I’m just curious if it’s common for numbers to have a ton of arbitrary mathematical properties. 42, for instance, seems to have a laundry list of not-really-bizarre-but-kind-of-cool mathematical properties. Often with impressive sounding names like “pronic number” (product of two successive integers).
But I really wonder, if I picked a random integer, could a sufficiently bored mathematician find a comprehensive list of a bunch of impressive sounding but relatively meaningless properties? It seems like you could, but I have heard some say things like how certain important numbers (like 666) are actually “really boring” mathematically. However, even if some numbers are “boring” can you get a bunch of impressive sounding properties for most of them (yes, I realize the futility of asking this question about an infinite set)?
I suspect non-primes are going to fare better than primes in this department, simply because being prime excludes you from a whole class of properties involving your factors, but who knows, they may make up for it in other ways.
Claim: There is no such thing as an uninteresting natural number.

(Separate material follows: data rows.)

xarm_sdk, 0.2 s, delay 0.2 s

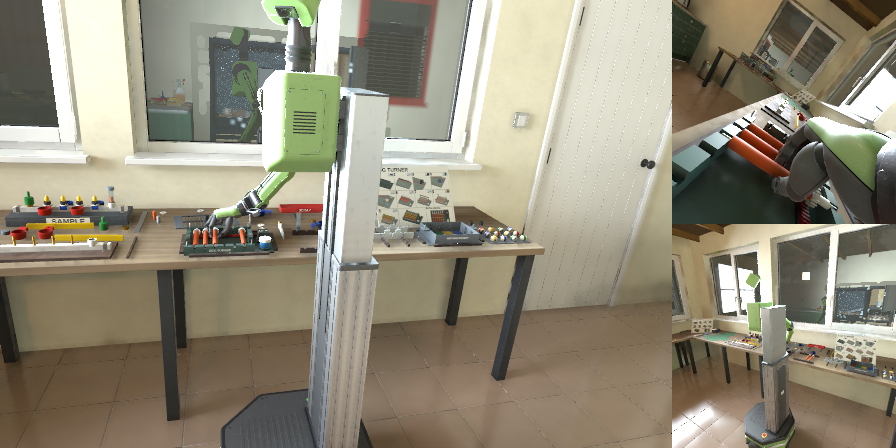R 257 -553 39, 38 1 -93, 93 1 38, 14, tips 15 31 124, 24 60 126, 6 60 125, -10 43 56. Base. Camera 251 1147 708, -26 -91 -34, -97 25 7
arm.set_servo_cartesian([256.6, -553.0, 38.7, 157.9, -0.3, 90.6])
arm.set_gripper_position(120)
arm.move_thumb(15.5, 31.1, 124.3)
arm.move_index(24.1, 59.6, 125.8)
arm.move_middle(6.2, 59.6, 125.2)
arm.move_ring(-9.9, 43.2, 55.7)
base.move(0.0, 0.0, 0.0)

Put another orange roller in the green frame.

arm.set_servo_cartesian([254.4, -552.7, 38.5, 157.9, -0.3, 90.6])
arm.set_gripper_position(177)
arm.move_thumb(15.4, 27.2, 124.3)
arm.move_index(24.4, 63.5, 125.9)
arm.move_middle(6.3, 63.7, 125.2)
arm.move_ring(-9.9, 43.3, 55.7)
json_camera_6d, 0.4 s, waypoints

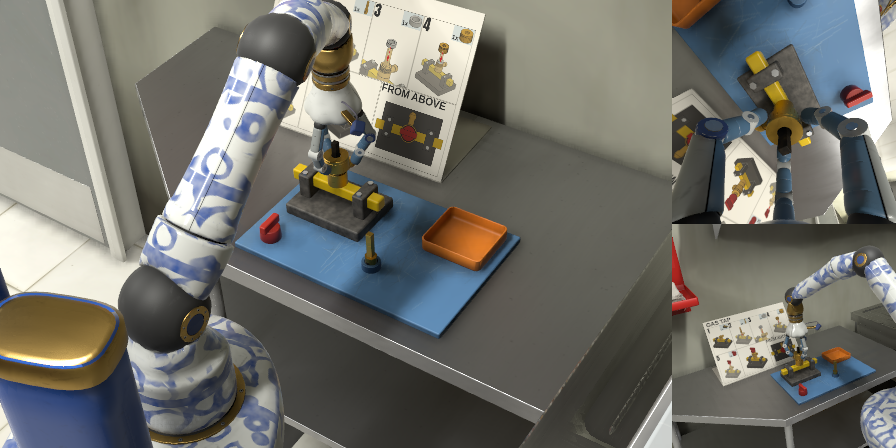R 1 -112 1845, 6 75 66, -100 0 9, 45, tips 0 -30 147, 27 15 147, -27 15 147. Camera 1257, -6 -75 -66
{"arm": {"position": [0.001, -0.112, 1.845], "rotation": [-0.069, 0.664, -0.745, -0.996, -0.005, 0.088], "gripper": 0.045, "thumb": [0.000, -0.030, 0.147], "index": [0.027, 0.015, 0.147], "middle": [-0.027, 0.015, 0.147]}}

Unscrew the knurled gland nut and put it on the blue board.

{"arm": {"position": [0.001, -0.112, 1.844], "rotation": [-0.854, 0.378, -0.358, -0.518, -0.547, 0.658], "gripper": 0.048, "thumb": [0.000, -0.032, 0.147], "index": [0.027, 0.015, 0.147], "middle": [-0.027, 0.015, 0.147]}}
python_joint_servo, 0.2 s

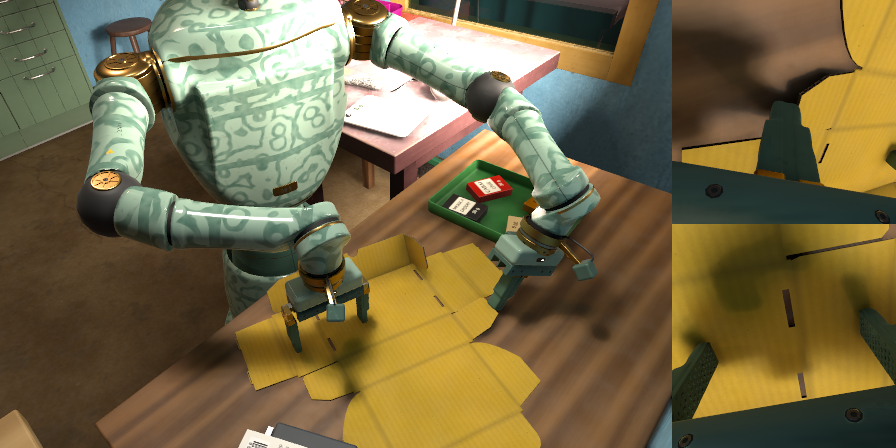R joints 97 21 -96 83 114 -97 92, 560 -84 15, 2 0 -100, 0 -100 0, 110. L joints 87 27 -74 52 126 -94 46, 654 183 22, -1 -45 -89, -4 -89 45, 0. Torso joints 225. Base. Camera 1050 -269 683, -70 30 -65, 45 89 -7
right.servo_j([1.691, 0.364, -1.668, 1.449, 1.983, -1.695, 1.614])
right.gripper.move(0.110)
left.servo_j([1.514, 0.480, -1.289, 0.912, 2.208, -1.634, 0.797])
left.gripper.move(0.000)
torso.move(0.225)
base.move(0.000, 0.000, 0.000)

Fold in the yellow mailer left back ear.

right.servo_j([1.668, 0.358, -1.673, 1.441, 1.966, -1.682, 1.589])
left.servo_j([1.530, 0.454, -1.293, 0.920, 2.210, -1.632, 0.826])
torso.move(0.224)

Proof by Contradiction: Assume that there is a non-empty set of natural numbers that are not interesting. Due to the well-ordered property of the natural numbers, there must be some smallest number in the set of uninteresting numbers. Being the smallest number of a set one may consider uninteresting makes that number interesting after all: a contradiction.
Hmm. I’ve never found that proof all that convincing; it smacks of the unexpected hanging paradox to me.
But I guess that what we mean by interesting number is not a clear concept anyway, so it’s moot.
Which makes it pretty much exactly the same as the “unexpected hanging” paradox – since that one essentially hinges on the unclearness of what “unexpected” means.
There are people who really do get devoted to finding out, listing, and remembering the facts about numbers. Case in point, one of my favorite math books, the Penguin Dictionary of Curious and Interesting Numbers:
Second case in point, the story of G.H. Hardy and Srinivasa Ramanujan:
91 has two interesting properties. It is the smallest positive integers that is the sum of two cubes in two different ways. And it is smallest composite number that most people think is prime.
I remember reading that taxicab 1729 anecdote and thinking, “Seriously?” I thought some of my friends were geeky but couldn’t imagine any of them complaining to an ill friend in hospital that the number of their cab was “dull”!
This is oozing into the metaphysical, but the Kabbalistic (new age version, don’t know about orthodox version) of reality is that ANYTHING can, and should, be connected to something else in an interesting way. Numbers, words, people, objects, concepts, this pen, that tree…connect everything there is to connect, and the last things left to connect are you and YHVH (God.)